Internally, libdispatch is built on a system call named "kevent" (part of FreeBSD, first introduced in 4.1, meaning it was introduced in 2000). This system call will block while waiting for an event.
When a system call blocks, it is subject to a signal interrupting it, in which case you need to check for the EINTR error condition to restart the system call manually, unless you have SA_RESTART set on your signal handler /and/ your system call is one of a small set of "standard I/O" calls (note: kevent is not on this list[1]).
Unfortunately, looking at libdispatch's source code, one will note that none of the usages of kevent() are correctly handling EINTR. I noticed this, for the record, while debugging the "dispatch_assume_zero(k_err)" that I had determined was being hit while running some (buggy) code of mine inside of libdispatch (it checks for EBADF, and that's it).
tl;dr signals are insidious and libdispatch didn't care ;P
Epoll is limited to file descriptors. Kqueue also supports waiting on process events (process exit, process fork, process exec, etc), on filesystem events, and a bunch of other things.
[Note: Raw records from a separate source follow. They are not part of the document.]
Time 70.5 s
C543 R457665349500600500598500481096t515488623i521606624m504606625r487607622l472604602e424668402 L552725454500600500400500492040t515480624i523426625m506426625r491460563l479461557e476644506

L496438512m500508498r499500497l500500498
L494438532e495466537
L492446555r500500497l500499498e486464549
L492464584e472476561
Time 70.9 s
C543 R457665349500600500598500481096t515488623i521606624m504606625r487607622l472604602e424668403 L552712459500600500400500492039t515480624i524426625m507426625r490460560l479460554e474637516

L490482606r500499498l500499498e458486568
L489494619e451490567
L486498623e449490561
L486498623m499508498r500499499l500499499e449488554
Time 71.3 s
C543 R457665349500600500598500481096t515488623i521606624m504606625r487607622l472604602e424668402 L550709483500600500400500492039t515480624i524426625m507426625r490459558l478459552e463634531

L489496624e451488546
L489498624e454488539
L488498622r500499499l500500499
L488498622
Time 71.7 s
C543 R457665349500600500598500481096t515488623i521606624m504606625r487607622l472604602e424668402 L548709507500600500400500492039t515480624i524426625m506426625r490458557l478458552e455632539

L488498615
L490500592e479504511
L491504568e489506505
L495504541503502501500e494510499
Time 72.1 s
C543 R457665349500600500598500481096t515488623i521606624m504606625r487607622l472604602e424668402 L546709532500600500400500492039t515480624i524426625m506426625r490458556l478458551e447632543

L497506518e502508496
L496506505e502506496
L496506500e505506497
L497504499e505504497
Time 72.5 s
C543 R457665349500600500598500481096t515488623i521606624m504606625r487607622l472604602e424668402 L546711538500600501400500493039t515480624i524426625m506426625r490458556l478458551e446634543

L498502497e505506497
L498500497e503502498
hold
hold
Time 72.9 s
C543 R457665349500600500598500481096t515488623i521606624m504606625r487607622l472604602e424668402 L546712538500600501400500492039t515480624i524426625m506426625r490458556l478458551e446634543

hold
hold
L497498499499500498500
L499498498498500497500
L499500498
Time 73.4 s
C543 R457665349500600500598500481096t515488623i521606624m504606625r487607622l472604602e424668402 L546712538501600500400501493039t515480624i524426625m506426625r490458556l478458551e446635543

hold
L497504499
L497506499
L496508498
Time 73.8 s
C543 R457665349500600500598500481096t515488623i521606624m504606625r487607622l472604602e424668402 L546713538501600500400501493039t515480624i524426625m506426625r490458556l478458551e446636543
Epoll also does not support batch updates and requires multiple system calls to apply updates for multiple file descriptors, while kqueue supports batch updating and polling in a single system call. All in all kqueue is just superior to epoll. See also http://pod.tst.eu/http://cvs.schmorp.de/libev/ev.pod for various ways in which epoll is broken (search for "The epoll mechanism deserves honorable mention as the most misdesigned of the more advanced event mechanisms")
Not to mention that kevent contain the number of bytes to be read, or the number of connections to accept, which can avoid you a system call that returns EAGAIN in a non-blocking socket.
Plan9 was a project that intended to be more Unix than Unix. For example, when Unix says "Everything is a file... except sockets, windows, etc." Plan9 says "no really, everything is a file." Here is a list of things that are not in Plan9 http://c2.com/cgi/wiki?WhatIsNotInPlanNine Oh, and did I mention Pike was one of the original leaders of the Plan9 project?
Ultimately, today's UNIX is not that far from this ideal. In Linux, you can make pretty much everything be an fd: signals can be delivered over a descriptor (signalfd(2)), filesystem change notifications can be delivered over a descriptor (inotify(7)), and so on. Everything ends up being something you can pass to select (or a variant), and so you don't really need to handle the different concepts in different ways: a modern Linux application reads from a bunch of fds and takes action based on what it receives.
Work is being done in this direction, with mount and UID namespaces. The main concern is that allowing users to make these kinds of bind mounts may confuse legacy suid apps.
Which really is the problem with modern Unixes -- legacy features that expect things done in a broken way, leading to complexity and ugliness where none should exist. The new features and simplifications continue to exist in a complex world, have arcane restrictions and interactions with the old system, and generally end up increasing the complexity, instead of making things simpler.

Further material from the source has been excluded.